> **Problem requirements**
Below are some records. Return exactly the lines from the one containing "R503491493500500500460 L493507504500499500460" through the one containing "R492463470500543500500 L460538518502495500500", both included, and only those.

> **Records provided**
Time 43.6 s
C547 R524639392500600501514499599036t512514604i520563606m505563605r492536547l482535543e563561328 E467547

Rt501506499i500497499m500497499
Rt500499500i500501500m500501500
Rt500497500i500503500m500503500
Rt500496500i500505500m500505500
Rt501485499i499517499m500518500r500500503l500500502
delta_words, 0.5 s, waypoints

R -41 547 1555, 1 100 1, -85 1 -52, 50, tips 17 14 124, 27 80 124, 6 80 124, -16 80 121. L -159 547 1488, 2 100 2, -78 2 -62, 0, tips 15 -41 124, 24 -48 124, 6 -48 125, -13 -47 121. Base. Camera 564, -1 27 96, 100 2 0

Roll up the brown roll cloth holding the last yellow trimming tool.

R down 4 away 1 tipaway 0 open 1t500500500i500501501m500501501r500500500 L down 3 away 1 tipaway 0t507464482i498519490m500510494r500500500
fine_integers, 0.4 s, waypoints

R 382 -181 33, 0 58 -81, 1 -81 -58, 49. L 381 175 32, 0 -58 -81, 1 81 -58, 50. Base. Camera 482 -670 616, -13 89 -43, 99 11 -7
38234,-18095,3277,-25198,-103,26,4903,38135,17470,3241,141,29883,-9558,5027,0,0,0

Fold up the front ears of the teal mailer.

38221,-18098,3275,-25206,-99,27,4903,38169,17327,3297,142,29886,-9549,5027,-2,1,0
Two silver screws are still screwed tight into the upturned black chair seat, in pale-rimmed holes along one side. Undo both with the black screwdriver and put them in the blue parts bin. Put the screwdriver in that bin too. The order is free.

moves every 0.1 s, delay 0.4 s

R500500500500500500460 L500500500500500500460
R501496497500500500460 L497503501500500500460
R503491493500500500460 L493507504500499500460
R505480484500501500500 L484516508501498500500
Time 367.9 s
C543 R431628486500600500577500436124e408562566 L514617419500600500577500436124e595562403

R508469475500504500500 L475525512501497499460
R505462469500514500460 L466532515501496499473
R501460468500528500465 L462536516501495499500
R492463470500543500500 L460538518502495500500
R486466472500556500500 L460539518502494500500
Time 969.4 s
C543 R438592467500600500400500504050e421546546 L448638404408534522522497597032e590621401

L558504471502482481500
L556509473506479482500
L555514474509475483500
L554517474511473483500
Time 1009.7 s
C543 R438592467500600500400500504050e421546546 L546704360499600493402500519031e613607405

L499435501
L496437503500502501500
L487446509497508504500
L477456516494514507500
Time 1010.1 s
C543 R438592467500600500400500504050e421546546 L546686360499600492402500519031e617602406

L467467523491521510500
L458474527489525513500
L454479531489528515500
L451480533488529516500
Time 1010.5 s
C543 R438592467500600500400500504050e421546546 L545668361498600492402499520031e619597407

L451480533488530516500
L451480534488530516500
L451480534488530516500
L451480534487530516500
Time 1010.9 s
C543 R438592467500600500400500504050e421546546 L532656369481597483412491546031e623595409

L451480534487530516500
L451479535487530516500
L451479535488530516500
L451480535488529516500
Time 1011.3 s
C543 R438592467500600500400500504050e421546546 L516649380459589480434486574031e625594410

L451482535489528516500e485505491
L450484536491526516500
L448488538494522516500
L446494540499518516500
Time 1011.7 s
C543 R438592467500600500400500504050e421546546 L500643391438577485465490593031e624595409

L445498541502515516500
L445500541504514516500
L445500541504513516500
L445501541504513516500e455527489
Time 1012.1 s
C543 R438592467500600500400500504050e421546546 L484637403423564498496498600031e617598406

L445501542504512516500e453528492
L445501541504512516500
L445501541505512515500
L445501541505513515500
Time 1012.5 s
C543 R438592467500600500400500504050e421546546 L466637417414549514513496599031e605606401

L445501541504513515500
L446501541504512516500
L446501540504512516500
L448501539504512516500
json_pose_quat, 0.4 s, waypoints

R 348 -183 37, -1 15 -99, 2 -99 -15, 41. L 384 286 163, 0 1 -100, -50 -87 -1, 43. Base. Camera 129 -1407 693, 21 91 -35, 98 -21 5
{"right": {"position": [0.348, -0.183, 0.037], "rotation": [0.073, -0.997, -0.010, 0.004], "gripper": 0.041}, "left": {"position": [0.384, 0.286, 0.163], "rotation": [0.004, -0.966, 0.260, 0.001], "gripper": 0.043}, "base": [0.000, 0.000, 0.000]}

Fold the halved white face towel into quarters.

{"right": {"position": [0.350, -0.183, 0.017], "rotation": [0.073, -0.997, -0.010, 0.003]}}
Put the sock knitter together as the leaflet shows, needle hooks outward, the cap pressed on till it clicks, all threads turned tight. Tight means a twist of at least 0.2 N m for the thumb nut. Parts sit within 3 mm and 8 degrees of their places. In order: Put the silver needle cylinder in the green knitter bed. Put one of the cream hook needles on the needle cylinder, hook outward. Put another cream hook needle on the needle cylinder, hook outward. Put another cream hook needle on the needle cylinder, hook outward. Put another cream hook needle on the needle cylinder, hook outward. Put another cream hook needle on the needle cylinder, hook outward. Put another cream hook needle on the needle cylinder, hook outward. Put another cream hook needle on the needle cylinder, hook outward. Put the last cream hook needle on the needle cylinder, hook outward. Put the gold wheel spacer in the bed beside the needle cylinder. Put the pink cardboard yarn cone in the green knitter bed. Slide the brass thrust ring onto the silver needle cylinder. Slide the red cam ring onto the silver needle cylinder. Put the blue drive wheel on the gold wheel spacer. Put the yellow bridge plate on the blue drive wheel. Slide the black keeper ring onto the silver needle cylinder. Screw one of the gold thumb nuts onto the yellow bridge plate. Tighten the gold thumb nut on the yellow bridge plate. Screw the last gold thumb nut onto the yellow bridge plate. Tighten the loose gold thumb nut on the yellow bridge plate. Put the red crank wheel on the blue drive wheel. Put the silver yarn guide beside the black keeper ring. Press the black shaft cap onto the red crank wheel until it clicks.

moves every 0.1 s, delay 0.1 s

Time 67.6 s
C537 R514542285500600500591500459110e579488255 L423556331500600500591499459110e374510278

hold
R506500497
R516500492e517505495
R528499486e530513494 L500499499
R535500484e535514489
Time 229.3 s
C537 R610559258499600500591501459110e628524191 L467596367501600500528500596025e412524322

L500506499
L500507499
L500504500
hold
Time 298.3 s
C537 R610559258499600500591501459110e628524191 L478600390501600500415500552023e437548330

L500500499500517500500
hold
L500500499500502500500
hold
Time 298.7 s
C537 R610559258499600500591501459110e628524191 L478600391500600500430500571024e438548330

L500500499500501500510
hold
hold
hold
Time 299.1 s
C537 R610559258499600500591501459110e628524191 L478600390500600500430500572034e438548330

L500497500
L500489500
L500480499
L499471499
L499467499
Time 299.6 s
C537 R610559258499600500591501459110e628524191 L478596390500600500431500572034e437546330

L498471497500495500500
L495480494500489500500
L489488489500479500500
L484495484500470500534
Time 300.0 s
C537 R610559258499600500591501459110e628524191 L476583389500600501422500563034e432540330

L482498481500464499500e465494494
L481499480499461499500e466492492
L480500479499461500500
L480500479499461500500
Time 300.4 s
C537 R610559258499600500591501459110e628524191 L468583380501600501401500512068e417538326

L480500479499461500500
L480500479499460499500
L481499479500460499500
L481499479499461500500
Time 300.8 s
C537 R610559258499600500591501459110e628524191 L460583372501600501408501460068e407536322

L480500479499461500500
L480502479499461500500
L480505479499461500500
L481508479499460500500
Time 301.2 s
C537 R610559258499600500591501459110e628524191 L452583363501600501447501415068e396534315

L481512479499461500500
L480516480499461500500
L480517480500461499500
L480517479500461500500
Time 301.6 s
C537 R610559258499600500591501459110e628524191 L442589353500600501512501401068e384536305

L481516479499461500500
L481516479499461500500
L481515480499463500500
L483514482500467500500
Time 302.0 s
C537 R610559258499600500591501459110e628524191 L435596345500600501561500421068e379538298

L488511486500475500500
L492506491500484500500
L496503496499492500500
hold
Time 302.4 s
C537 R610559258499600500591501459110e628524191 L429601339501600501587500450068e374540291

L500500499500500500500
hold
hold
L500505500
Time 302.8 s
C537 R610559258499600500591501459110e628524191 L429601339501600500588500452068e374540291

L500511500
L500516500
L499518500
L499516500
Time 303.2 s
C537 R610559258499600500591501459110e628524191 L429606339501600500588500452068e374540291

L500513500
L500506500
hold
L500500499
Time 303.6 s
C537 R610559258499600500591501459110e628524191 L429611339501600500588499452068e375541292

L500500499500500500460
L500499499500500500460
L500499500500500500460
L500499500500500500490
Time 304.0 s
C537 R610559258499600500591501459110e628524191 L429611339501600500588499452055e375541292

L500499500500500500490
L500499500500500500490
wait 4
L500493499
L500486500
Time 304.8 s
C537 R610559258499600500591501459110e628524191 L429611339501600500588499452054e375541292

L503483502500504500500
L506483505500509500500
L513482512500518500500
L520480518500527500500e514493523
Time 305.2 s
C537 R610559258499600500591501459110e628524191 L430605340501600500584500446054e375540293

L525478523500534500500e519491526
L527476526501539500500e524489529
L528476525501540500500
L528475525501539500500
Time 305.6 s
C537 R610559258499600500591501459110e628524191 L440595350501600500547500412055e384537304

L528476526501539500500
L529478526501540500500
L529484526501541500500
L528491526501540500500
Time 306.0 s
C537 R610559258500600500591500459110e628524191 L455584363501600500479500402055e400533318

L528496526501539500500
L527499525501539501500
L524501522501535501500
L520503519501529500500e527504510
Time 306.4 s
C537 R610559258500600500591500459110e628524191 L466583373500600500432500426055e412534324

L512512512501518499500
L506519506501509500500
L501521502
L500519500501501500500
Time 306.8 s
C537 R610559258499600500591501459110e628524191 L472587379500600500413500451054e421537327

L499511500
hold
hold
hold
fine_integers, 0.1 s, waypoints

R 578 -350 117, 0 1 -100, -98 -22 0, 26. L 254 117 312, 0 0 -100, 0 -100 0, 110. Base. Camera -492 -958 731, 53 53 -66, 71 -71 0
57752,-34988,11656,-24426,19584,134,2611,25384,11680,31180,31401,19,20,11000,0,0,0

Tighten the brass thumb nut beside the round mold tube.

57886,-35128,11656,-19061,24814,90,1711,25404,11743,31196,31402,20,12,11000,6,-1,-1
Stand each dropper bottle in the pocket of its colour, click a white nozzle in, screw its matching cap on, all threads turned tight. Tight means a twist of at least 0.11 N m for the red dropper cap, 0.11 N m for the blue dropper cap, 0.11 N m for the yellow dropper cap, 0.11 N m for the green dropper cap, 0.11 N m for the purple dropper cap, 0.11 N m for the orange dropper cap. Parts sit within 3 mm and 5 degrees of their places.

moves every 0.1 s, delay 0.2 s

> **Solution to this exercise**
R503491493500500500460 L493507504500499500460
R505480484500501500500 L484516508501498500500
Time 367.9 s
C543 R431628486500600500577500436124e408562566 L514617419500600500577500436124e595562403

R508469475500504500500 L475525512501497499460
R505462469500514500460 L466532515501496499473
R501460468500528500465 L462536516501495499500
R492463470500543500500 L460538518502495500500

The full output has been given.